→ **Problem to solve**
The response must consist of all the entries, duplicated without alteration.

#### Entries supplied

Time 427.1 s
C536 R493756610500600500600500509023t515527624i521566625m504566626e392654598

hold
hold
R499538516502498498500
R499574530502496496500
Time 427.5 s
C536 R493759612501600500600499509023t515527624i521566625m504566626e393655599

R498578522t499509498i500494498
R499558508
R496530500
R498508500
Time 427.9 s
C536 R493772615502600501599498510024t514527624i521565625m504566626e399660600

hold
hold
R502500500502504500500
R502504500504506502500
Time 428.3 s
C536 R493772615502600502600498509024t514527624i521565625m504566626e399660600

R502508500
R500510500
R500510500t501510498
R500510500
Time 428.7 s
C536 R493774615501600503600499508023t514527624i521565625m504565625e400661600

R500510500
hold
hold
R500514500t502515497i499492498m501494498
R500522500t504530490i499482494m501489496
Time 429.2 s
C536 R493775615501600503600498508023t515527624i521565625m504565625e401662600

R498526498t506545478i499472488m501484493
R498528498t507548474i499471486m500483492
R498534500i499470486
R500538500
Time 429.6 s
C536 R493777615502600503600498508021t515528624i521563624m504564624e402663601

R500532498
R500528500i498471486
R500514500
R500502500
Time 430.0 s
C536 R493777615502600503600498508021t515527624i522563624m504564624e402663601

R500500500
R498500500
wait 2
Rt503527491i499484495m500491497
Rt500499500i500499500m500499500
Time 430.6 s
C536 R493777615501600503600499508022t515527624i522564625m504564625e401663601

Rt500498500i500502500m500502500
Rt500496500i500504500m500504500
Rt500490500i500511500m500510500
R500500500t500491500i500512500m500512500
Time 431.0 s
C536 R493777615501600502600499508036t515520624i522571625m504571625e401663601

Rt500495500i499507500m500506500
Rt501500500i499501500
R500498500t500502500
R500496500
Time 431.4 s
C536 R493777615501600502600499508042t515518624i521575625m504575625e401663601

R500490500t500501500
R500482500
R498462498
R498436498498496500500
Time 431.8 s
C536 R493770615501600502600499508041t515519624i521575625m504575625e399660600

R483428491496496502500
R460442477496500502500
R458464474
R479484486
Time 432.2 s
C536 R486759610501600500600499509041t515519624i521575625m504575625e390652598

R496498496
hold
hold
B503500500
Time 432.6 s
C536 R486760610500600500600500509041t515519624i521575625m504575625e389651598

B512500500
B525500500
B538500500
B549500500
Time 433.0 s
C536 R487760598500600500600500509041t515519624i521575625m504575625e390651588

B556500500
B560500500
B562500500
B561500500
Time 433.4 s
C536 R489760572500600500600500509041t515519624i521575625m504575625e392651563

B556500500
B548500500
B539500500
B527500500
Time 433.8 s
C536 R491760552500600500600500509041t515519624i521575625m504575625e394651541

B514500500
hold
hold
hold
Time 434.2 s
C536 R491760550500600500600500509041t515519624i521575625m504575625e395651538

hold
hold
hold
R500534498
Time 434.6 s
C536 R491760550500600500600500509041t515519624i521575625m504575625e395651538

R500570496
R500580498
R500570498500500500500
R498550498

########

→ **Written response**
Time 427.1 s
C536 R493756610500600500600500509023t515527624i521566625m504566626e392654598

hold
hold
R499538516502498498500
R499574530502496496500
Time 427.5 s
C536 R493759612501600500600499509023t515527624i521566625m504566626e393655599

R498578522t499509498i500494498
R499558508
R496530500
R498508500
Time 427.9 s
C536 R493772615502600501599498510024t514527624i521565625m504566626e399660600

hold
hold
R502500500502504500500
R502504500504506502500
Time 428.3 s
C536 R493772615502600502600498509024t514527624i521565625m504566626e399660600

R502508500
R500510500
R500510500t501510498
R500510500
Time 428.7 s
C536 R493774615501600503600499508023t514527624i521565625m504565625e400661600

R500510500
hold
hold
R500514500t502515497i499492498m501494498
R500522500t504530490i499482494m501489496
Time 429.2 s
C536 R493775615501600503600498508023t515527624i521565625m504565625e401662600

R498526498t506545478i499472488m501484493
R498528498t507548474i499471486m500483492
R498534500i499470486
R500538500
Time 429.6 s
C536 R493777615502600503600498508021t515528624i521563624m504564624e402663601

R500532498
R500528500i498471486
R500514500
R500502500
Time 430.0 s
C536 R493777615502600503600498508021t515527624i522563624m504564624e402663601

R500500500
R498500500
wait 2
Rt503527491i499484495m500491497
Rt500499500i500499500m500499500
Time 430.6 s
C536 R493777615501600503600499508022t515527624i522564625m504564625e401663601

Rt500498500i500502500m500502500
Rt500496500i500504500m500504500
Rt500490500i500511500m500510500
R500500500t500491500i500512500m500512500
Time 431.0 s
C536 R493777615501600502600499508036t515520624i522571625m504571625e401663601

Rt500495500i499507500m500506500
Rt501500500i499501500
R500498500t500502500
R500496500
Time 431.4 s
C536 R493777615501600502600499508042t515518624i521575625m504575625e401663601

R500490500t500501500
R500482500
R498462498
R498436498498496500500
Time 431.8 s
C536 R493770615501600502600499508041t515519624i521575625m504575625e399660600

R483428491496496502500
R460442477496500502500
R458464474
R479484486
Time 432.2 s
C536 R486759610501600500600499509041t515519624i521575625m504575625e390652598

R496498496
hold
hold
B503500500
Time 432.6 s
C536 R486760610500600500600500509041t515519624i521575625m504575625e389651598

B512500500
B525500500
B538500500
B549500500
Time 433.0 s
C536 R487760598500600500600500509041t515519624i521575625m504575625e390651588

B556500500
B560500500
B562500500
B561500500
Time 433.4 s
C536 R489760572500600500600500509041t515519624i521575625m504575625e392651563

B556500500
B548500500
B539500500
B527500500
Time 433.8 s
C536 R491760552500600500600500509041t515519624i521575625m504575625e394651541

B514500500
hold
hold
hold
Time 434.2 s
C536 R491760550500600500600500509041t515519624i521575625m504575625e395651538

hold
hold
hold
R500534498
Time 434.6 s
C536 R491760550500600500600500509041t515519624i521575625m504575625e395651538

R500570496
R500580498
R500570498500500500500
R498550498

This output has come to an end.